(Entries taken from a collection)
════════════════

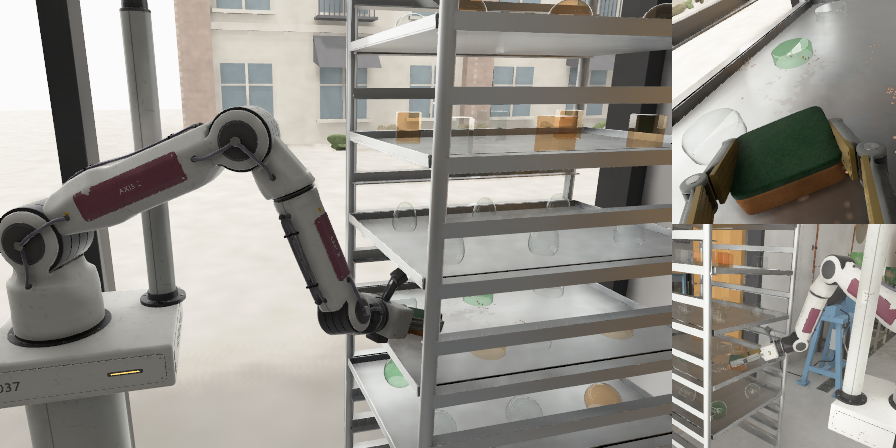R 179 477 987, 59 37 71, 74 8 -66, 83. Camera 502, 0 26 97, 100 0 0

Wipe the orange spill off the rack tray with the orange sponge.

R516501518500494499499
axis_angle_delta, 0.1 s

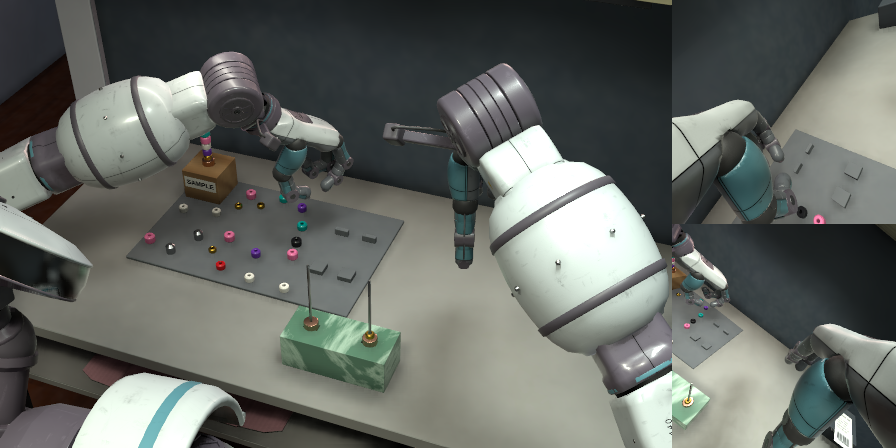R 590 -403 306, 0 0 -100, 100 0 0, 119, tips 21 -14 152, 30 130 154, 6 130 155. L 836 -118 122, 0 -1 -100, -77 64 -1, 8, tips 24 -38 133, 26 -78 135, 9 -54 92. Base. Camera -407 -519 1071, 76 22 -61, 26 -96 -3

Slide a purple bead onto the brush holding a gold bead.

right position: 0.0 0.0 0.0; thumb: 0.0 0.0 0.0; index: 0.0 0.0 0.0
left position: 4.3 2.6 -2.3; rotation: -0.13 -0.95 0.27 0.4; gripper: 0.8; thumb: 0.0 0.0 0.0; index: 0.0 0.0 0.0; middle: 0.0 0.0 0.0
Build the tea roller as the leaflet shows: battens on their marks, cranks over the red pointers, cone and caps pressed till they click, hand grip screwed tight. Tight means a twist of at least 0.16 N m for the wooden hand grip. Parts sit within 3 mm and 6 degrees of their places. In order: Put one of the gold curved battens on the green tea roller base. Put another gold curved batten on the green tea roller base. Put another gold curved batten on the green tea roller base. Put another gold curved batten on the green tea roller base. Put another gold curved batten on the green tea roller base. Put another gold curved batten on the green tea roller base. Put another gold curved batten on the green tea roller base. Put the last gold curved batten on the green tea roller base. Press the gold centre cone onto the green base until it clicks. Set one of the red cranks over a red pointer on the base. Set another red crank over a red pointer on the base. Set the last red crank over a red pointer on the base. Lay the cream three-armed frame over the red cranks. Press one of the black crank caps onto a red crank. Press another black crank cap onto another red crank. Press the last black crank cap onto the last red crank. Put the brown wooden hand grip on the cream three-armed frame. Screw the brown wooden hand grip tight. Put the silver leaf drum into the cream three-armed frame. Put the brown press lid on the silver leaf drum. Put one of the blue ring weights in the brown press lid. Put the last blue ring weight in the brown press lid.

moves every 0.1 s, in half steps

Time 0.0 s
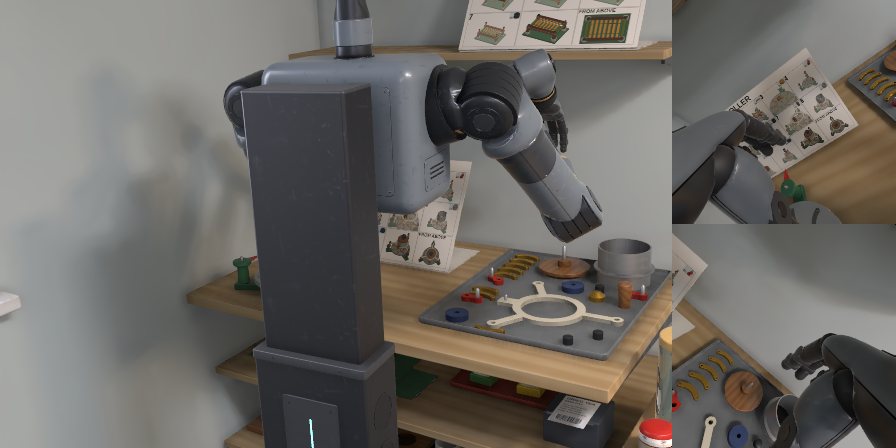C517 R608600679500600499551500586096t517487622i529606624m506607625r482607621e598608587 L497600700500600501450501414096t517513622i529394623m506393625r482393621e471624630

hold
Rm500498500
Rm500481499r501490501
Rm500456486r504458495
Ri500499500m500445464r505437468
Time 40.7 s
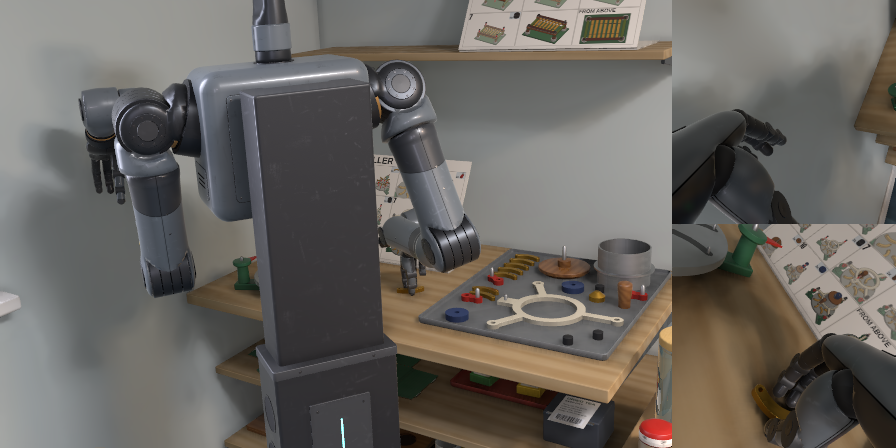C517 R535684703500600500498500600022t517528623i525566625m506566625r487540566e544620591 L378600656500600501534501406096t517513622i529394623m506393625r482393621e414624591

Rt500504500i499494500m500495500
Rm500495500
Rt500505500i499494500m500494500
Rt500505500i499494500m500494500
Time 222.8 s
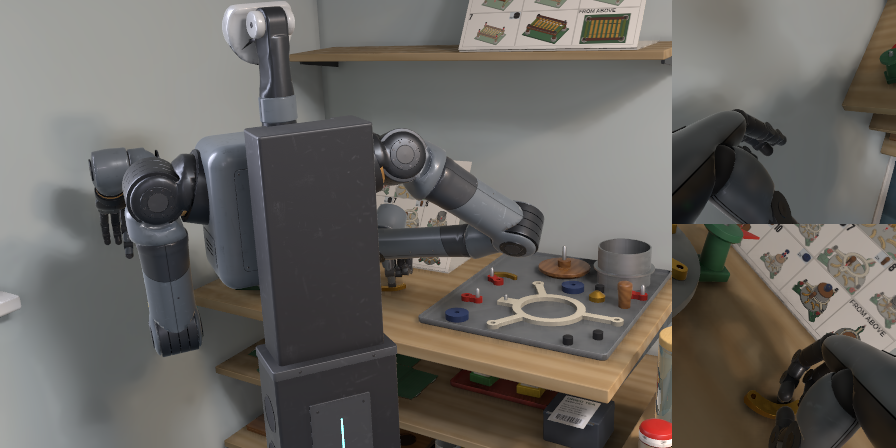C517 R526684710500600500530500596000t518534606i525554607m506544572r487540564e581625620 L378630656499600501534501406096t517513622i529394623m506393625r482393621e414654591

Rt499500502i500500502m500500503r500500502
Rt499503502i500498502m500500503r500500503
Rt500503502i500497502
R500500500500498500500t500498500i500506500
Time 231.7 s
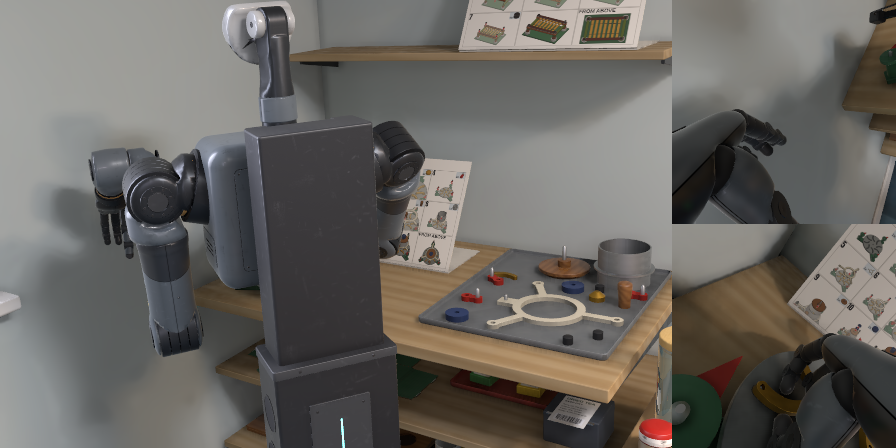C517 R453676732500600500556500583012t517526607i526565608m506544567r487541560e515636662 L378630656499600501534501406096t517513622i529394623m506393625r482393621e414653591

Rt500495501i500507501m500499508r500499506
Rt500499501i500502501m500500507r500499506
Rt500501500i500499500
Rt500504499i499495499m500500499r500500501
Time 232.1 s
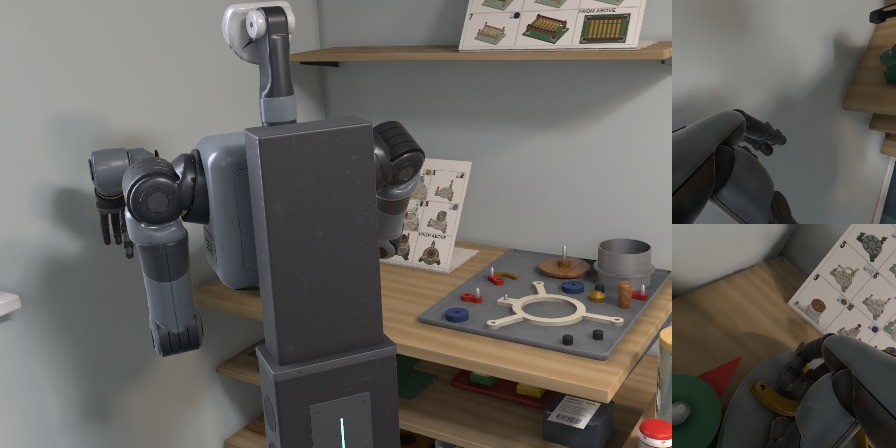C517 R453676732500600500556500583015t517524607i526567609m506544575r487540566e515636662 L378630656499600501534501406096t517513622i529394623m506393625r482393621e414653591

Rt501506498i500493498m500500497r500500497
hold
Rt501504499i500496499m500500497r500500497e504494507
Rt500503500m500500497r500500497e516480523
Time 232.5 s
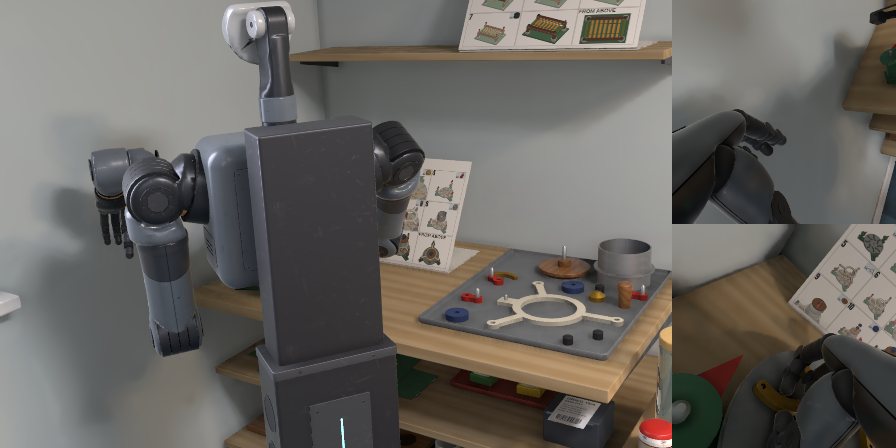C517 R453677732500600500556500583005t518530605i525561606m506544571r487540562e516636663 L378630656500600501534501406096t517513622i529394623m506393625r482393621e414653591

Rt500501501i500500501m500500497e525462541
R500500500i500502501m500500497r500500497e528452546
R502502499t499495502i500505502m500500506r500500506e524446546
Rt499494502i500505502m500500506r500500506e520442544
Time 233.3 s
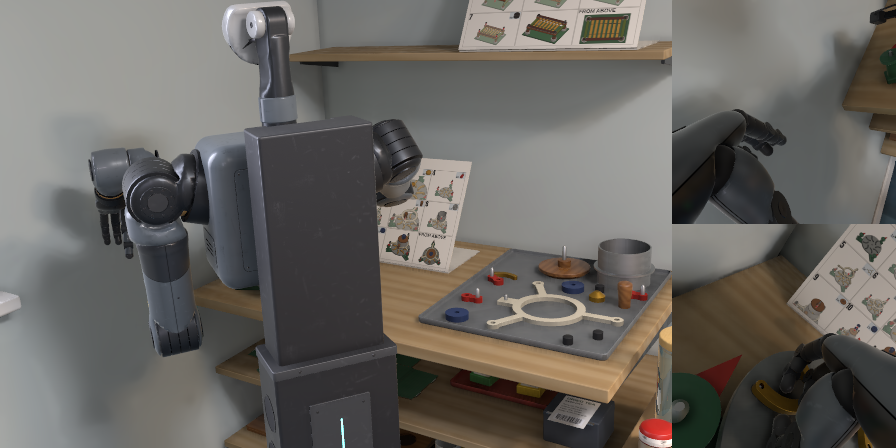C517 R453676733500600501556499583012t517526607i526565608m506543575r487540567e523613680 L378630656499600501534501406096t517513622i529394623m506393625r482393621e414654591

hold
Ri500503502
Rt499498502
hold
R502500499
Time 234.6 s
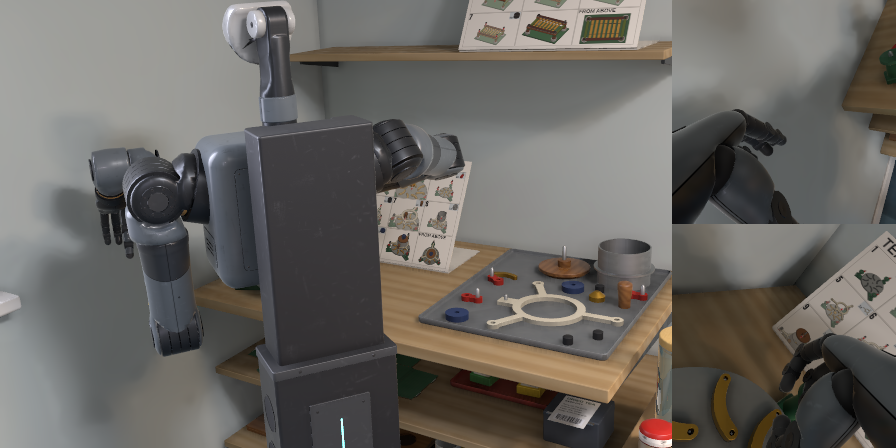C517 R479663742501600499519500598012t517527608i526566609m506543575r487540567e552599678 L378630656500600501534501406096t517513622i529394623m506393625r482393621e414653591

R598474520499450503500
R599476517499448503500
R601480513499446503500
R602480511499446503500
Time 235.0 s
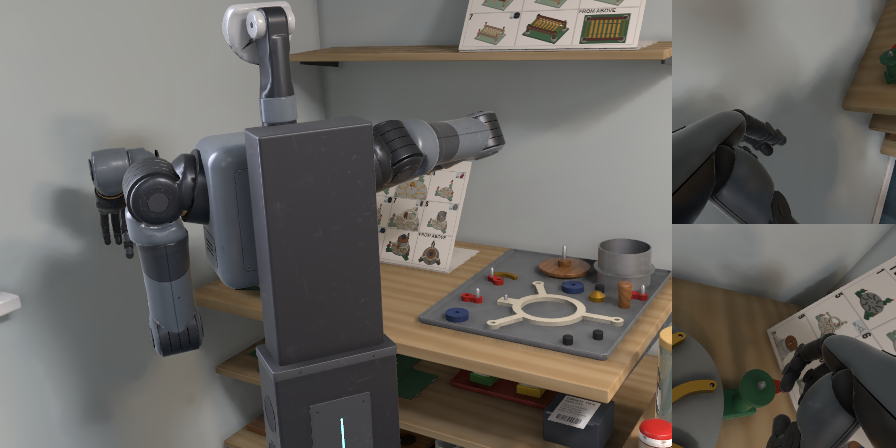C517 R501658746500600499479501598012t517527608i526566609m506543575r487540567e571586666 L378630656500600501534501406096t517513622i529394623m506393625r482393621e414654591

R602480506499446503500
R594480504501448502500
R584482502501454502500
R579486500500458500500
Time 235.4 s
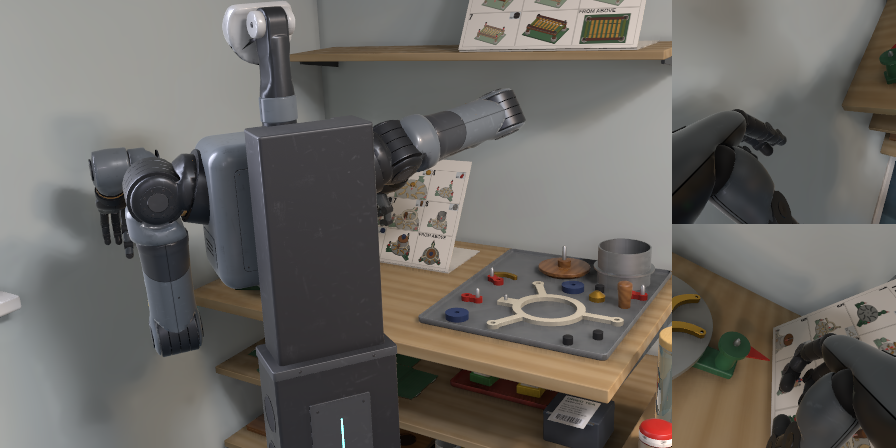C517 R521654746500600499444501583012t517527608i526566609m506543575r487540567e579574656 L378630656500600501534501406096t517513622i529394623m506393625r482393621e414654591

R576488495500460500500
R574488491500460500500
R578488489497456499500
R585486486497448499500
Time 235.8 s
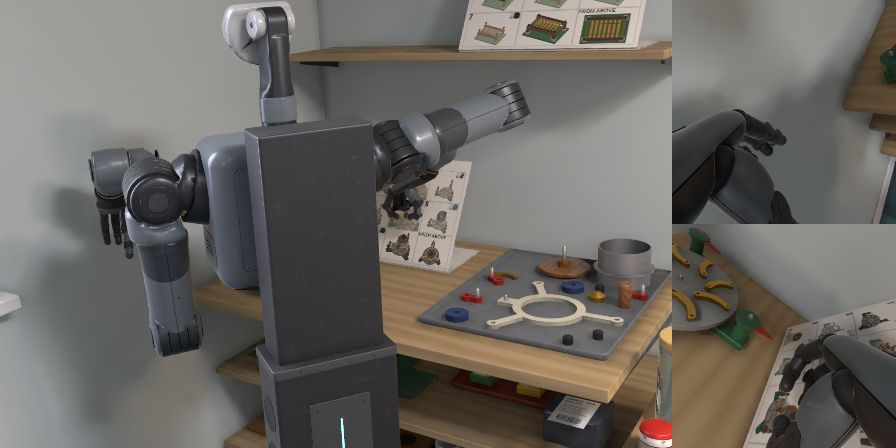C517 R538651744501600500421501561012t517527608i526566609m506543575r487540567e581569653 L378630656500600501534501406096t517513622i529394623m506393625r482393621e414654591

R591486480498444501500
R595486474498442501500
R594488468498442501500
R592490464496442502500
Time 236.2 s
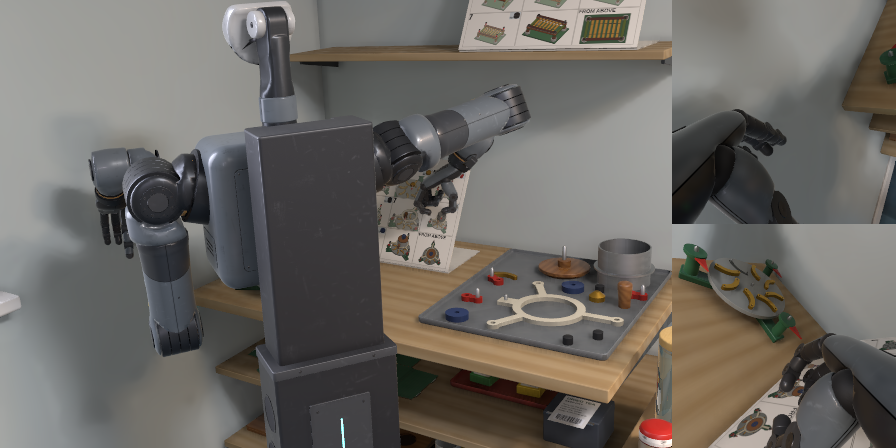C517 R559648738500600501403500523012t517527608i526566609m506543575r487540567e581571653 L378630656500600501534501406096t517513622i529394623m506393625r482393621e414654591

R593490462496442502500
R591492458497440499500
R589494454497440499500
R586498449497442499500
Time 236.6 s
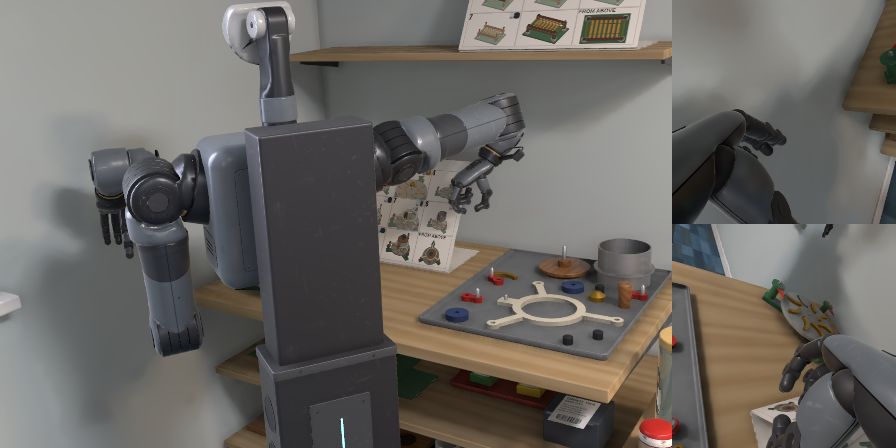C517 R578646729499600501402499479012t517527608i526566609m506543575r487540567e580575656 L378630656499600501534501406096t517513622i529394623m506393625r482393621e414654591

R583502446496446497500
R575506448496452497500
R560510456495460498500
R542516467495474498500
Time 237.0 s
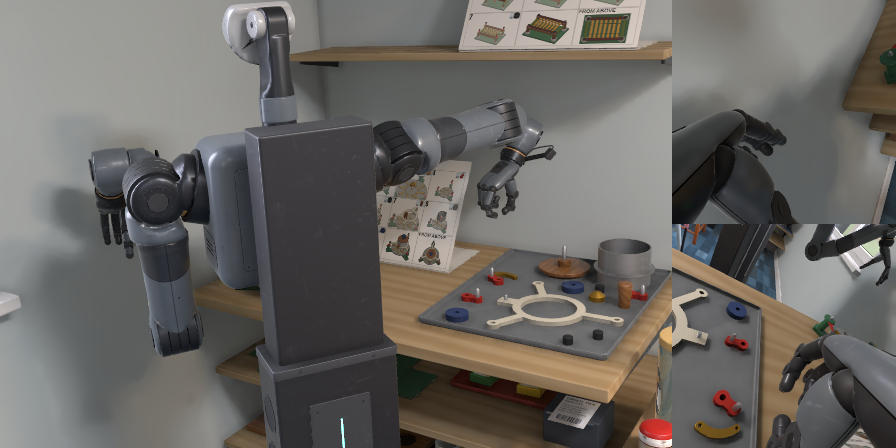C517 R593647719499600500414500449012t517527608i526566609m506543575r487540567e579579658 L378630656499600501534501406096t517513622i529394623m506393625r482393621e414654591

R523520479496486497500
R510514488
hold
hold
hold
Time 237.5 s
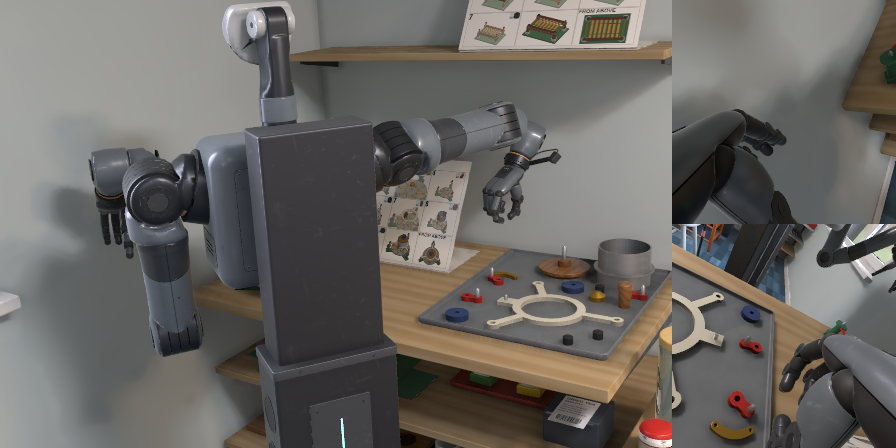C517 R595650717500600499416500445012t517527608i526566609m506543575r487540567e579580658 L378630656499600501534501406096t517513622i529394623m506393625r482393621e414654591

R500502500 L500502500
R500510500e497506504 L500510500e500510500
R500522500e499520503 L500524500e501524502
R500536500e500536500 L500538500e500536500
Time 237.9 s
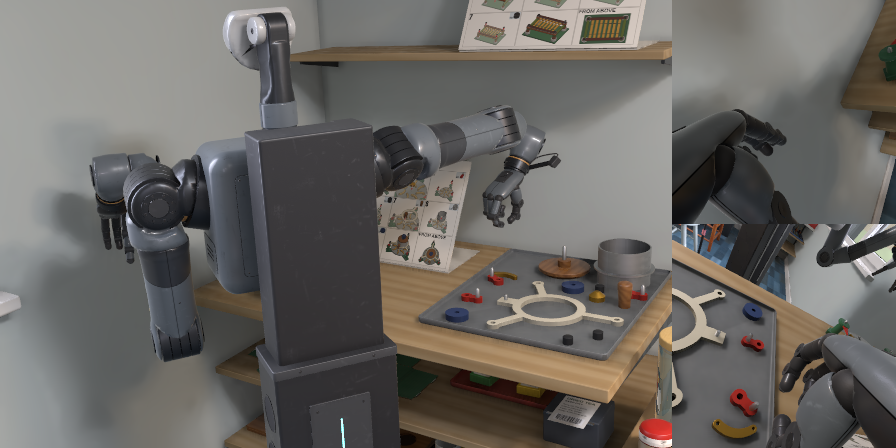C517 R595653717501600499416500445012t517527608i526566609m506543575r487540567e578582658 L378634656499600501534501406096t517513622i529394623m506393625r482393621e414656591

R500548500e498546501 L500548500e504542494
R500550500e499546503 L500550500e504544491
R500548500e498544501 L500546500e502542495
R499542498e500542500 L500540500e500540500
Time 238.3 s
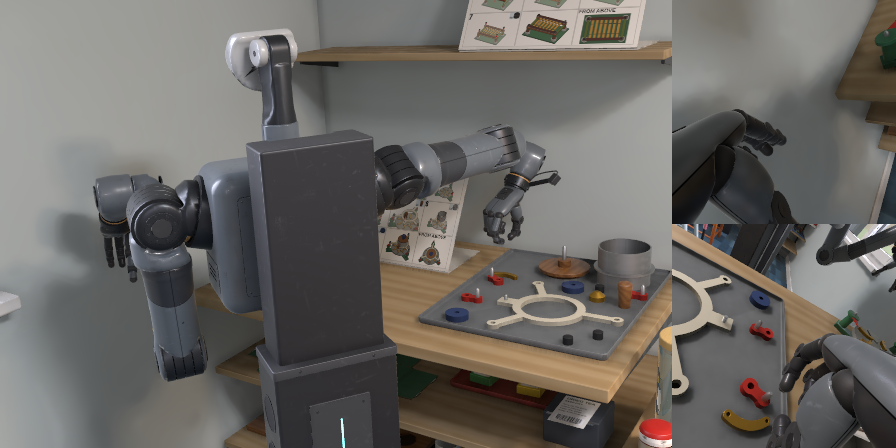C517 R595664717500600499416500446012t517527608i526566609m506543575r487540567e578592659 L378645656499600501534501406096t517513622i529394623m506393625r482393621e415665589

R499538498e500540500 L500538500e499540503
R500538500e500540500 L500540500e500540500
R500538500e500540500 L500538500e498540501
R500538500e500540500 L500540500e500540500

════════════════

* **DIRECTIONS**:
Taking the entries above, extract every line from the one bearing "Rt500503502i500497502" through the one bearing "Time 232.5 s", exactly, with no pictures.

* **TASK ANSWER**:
Rt500503502i500497502
R500500500500498500500t500498500i500506500
Time 231.7 s
C517 R453676732500600500556500583012t517526607i526565608m506544567r487541560e515636662 L378630656499600501534501406096t517513622i529394623m506393625r482393621e414653591

Rt500495501i500507501m500499508r500499506
Rt500499501i500502501m500500507r500499506
Rt500501500i500499500
Rt500504499i499495499m500500499r500500501
Time 232.1 s
C517 R453676732500600500556500583015t517524607i526567609m506544575r487540566e515636662 L378630656499600501534501406096t517513622i529394623m506393625r482393621e414653591

Rt501506498i500493498m500500497r500500497
hold
Rt501504499i500496499m500500497r500500497e504494507
Rt500503500m500500497r500500497e516480523
Time 232.5 s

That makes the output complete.